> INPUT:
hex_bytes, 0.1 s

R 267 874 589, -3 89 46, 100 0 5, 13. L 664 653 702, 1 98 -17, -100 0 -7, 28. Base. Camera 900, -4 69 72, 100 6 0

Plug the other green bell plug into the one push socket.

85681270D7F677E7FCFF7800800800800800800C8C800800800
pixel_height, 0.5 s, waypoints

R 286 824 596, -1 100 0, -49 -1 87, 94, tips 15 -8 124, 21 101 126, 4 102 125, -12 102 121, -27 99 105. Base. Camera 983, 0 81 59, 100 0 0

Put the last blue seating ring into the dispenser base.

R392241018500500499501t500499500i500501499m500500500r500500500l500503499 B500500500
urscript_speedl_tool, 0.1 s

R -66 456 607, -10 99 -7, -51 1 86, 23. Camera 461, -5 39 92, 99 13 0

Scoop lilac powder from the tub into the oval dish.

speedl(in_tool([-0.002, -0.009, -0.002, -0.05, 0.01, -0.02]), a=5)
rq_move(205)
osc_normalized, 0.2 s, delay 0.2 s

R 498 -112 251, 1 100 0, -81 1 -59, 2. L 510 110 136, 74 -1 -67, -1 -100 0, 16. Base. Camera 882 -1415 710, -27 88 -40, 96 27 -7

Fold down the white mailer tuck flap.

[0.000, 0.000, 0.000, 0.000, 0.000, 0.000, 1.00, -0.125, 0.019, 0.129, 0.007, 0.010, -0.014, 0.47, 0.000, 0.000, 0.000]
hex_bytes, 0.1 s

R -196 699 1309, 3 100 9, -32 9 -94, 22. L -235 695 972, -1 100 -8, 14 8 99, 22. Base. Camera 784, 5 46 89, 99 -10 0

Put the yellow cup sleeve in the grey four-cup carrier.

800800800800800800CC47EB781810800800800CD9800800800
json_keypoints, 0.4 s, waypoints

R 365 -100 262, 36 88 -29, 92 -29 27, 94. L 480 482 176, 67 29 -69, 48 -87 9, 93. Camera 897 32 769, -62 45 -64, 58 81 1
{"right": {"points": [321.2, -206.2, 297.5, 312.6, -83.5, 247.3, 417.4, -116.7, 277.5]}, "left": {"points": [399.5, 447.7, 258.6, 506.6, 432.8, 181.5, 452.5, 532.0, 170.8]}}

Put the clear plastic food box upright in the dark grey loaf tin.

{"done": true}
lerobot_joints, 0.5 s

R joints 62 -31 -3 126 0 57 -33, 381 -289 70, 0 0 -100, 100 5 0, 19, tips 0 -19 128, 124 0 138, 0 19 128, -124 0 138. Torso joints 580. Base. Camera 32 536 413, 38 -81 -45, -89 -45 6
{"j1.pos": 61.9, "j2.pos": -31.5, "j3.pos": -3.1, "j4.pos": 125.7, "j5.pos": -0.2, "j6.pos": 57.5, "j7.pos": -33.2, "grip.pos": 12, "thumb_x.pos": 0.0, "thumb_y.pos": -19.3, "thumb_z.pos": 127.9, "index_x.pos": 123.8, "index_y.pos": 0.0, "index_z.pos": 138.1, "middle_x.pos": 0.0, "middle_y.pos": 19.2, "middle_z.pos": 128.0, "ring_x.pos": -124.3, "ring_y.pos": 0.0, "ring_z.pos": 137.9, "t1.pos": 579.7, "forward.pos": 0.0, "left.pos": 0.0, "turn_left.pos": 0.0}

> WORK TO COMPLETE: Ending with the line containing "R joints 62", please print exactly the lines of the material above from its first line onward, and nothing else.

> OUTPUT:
hex_bytes, 0.1 s

R 267 874 589, -3 89 46, 100 0 5, 13. L 664 653 702, 1 98 -17, -100 0 -7, 28. Base. Camera 900, -4 69 72, 100 6 0

Plug the other green bell plug into the one push socket.

85681270D7F677E7FCFF7800800800800800800C8C800800800
pixel_height, 0.5 s, waypoints

R 286 824 596, -1 100 0, -49 -1 87, 94, tips 15 -8 124, 21 101 126, 4 102 125, -12 102 121, -27 99 105. Base. Camera 983, 0 81 59, 100 0 0

Put the last blue seating ring into the dispenser base.

R392241018500500499501t500499500i500501499m500500500r500500500l500503499 B500500500
urscript_speedl_tool, 0.1 s

R -66 456 607, -10 99 -7, -51 1 86, 23. Camera 461, -5 39 92, 99 13 0

Scoop lilac powder from the tub into the oval dish.

speedl(in_tool([-0.002, -0.009, -0.002, -0.05, 0.01, -0.02]), a=5)
rq_move(205)
osc_normalized, 0.2 s, delay 0.2 s

R 498 -112 251, 1 100 0, -81 1 -59, 2. L 510 110 136, 74 -1 -67, -1 -100 0, 16. Base. Camera 882 -1415 710, -27 88 -40, 96 27 -7

Fold down the white mailer tuck flap.

[0.000, 0.000, 0.000, 0.000, 0.000, 0.000, 1.00, -0.125, 0.019, 0.129, 0.007, 0.010, -0.014, 0.47, 0.000, 0.000, 0.000]
hex_bytes, 0.1 s

R -196 699 1309, 3 100 9, -32 9 -94, 22. L -235 695 972, -1 100 -8, 14 8 99, 22. Base. Camera 784, 5 46 89, 99 -10 0

Put the yellow cup sleeve in the grey four-cup carrier.

800800800800800800CC47EB781810800800800CD9800800800
json_keypoints, 0.4 s, waypoints

R 365 -100 262, 36 88 -29, 92 -29 27, 94. L 480 482 176, 67 29 -69, 48 -87 9, 93. Camera 897 32 769, -62 45 -64, 58 81 1
{"right": {"points": [321.2, -206.2, 297.5, 312.6, -83.5, 247.3, 417.4, -116.7, 277.5]}, "left": {"points": [399.5, 447.7, 258.6, 506.6, 432.8, 181.5, 452.5, 532.0, 170.8]}}

Put the clear plastic food box upright in the dark grey loaf tin.

{"done": true}
lerobot_joints, 0.5 s

R joints 62 -31 -3 126 0 57 -33, 381 -289 70, 0 0 -100, 100 5 0, 19, tips 0 -19 128, 124 0 138, 0 19 128, -124 0 138. Torso joints 580. Base. Camera 32 536 413, 38 -81 -45, -89 -45 6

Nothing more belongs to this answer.